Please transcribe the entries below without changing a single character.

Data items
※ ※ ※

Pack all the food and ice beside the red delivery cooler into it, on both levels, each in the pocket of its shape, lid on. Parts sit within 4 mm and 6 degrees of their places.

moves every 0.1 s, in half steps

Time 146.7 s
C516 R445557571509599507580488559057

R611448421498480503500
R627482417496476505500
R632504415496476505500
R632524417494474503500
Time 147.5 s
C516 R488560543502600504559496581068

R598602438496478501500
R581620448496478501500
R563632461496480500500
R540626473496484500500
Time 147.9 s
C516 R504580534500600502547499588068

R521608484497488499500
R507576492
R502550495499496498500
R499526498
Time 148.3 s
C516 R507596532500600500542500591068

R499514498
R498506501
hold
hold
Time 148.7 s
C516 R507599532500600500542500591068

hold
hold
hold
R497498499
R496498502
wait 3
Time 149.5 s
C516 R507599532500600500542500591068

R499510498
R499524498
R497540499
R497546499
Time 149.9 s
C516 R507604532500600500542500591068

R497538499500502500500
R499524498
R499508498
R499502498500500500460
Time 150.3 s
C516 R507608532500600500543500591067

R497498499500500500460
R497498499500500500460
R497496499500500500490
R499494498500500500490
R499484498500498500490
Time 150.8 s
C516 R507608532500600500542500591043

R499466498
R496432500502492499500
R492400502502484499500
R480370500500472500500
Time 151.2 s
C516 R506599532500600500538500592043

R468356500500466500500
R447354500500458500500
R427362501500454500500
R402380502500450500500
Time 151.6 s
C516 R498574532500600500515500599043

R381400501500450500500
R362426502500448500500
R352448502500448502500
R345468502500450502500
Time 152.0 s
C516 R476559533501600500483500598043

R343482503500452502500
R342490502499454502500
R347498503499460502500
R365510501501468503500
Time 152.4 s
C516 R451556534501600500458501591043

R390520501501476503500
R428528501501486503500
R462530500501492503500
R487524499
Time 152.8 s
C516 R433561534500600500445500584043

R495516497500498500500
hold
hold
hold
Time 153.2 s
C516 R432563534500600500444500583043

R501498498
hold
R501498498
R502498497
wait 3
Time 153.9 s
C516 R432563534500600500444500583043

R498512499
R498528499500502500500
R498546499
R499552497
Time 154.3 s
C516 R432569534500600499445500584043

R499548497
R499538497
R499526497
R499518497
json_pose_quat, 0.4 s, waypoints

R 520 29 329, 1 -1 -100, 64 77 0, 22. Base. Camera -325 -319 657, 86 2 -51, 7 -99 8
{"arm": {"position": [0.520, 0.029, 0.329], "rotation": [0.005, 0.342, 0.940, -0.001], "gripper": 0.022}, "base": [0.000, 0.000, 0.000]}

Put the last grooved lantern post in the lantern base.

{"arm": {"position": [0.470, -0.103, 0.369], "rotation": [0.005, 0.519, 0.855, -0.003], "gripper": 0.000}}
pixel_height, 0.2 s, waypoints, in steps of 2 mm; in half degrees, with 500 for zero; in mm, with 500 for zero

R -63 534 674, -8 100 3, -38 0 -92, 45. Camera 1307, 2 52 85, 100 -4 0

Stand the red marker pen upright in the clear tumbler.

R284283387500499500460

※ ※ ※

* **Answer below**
Pack all the food and ice beside the red delivery cooler into it, on both levels, each in the pocket of its shape, lid on. Parts sit within 4 mm and 6 degrees of their places.

moves every 0.1 s, in half steps

Time 146.7 s
C516 R445557571509599507580488559057

R611448421498480503500
R627482417496476505500
R632504415496476505500
R632524417494474503500
Time 147.5 s
C516 R488560543502600504559496581068

R598602438496478501500
R581620448496478501500
R563632461496480500500
R540626473496484500500
Time 147.9 s
C516 R504580534500600502547499588068

R521608484497488499500
R507576492
R502550495499496498500
R499526498
Time 148.3 s
C516 R507596532500600500542500591068

R499514498
R498506501
hold
hold
Time 148.7 s
C516 R507599532500600500542500591068

hold
hold
hold
R497498499
R496498502
wait 3
Time 149.5 s
C516 R507599532500600500542500591068

R499510498
R499524498
R497540499
R497546499
Time 149.9 s
C516 R507604532500600500542500591068

R497538499500502500500
R499524498
R499508498
R499502498500500500460
Time 150.3 s
C516 R507608532500600500543500591067

R497498499500500500460
R497498499500500500460
R497496499500500500490
R499494498500500500490
R499484498500498500490
Time 150.8 s
C516 R507608532500600500542500591043

R499466498
R496432500502492499500
R492400502502484499500
R480370500500472500500
Time 151.2 s
C516 R506599532500600500538500592043

R468356500500466500500
R447354500500458500500
R427362501500454500500
R402380502500450500500
Time 151.6 s
C516 R498574532500600500515500599043

R381400501500450500500
R362426502500448500500
R352448502500448502500
R345468502500450502500
Time 152.0 s
C516 R476559533501600500483500598043

R343482503500452502500
R342490502499454502500
R347498503499460502500
R365510501501468503500
Time 152.4 s
C516 R451556534501600500458501591043

R390520501501476503500
R428528501501486503500
R462530500501492503500
R487524499
Time 152.8 s
C516 R433561534500600500445500584043

R495516497500498500500
hold
hold
hold
Time 153.2 s
C516 R432563534500600500444500583043

R501498498
hold
R501498498
R502498497
wait 3
Time 153.9 s
C516 R432563534500600500444500583043

R498512499
R498528499500502500500
R498546499
R499552497
Time 154.3 s
C516 R432569534500600499445500584043

R499548497
R499538497
R499526497
R499518497
json_pose_quat, 0.4 s, waypoints

R 520 29 329, 1 -1 -100, 64 77 0, 22. Base. Camera -325 -319 657, 86 2 -51, 7 -99 8
{"arm": {"position": [0.520, 0.029, 0.329], "rotation": [0.005, 0.342, 0.940, -0.001], "gripper": 0.022}, "base": [0.000, 0.000, 0.000]}

Put the last grooved lantern post in the lantern base.

{"arm": {"position": [0.470, -0.103, 0.369], "rotation": [0.005, 0.519, 0.855, -0.003], "gripper": 0.000}}
pixel_height, 0.2 s, waypoints, in steps of 2 mm; in half degrees, with 500 for zero; in mm, with 500 for zero

R -63 534 674, -8 100 3, -38 0 -92, 45. Camera 1307, 2 52 85, 100 -4 0

Stand the red marker pen upright in the clear tumbler.

R284283387500499500460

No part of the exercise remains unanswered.